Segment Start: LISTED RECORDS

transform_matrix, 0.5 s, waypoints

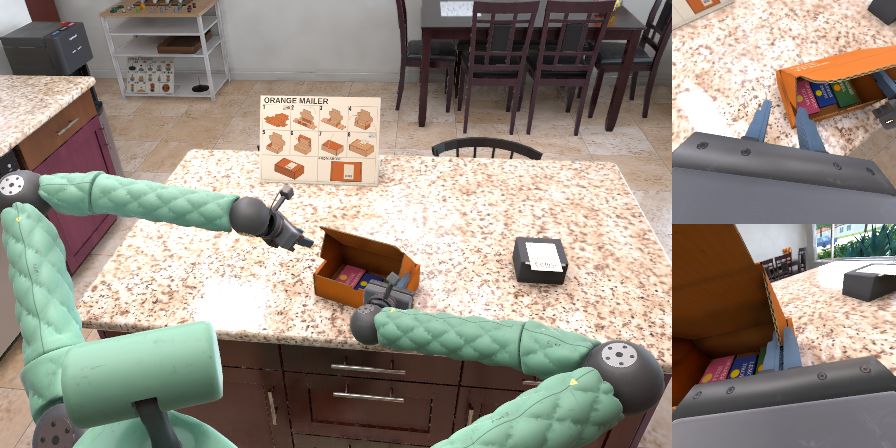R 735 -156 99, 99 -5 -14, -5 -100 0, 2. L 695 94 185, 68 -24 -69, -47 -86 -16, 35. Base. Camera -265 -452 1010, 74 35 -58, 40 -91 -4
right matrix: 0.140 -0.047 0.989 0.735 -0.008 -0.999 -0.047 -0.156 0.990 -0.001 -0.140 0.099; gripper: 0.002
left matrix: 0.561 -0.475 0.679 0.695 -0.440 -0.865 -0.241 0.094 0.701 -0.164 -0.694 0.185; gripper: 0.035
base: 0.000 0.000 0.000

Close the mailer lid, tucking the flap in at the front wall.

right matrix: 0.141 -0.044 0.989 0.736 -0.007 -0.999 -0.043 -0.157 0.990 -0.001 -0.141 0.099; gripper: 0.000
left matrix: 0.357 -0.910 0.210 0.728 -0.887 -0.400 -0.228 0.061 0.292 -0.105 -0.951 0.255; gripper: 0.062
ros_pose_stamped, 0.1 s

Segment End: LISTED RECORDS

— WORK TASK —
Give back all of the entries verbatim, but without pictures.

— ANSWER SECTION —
transform_matrix, 0.5 s, waypoints

R 735 -156 99, 99 -5 -14, -5 -100 0, 2. L 695 94 185, 68 -24 -69, -47 -86 -16, 35. Base. Camera -265 -452 1010, 74 35 -58, 40 -91 -4
right matrix: 0.140 -0.047 0.989 0.735 -0.008 -0.999 -0.047 -0.156 0.990 -0.001 -0.140 0.099; gripper: 0.002
left matrix: 0.561 -0.475 0.679 0.695 -0.440 -0.865 -0.241 0.094 0.701 -0.164 -0.694 0.185; gripper: 0.035
base: 0.000 0.000 0.000

Close the mailer lid, tucking the flap in at the front wall.

right matrix: 0.141 -0.044 0.989 0.736 -0.007 -0.999 -0.043 -0.157 0.990 -0.001 -0.141 0.099; gripper: 0.000
left matrix: 0.357 -0.910 0.210 0.728 -0.887 -0.400 -0.228 0.061 0.292 -0.105 -0.951 0.255; gripper: 0.062
ros_pose_stamped, 0.1 s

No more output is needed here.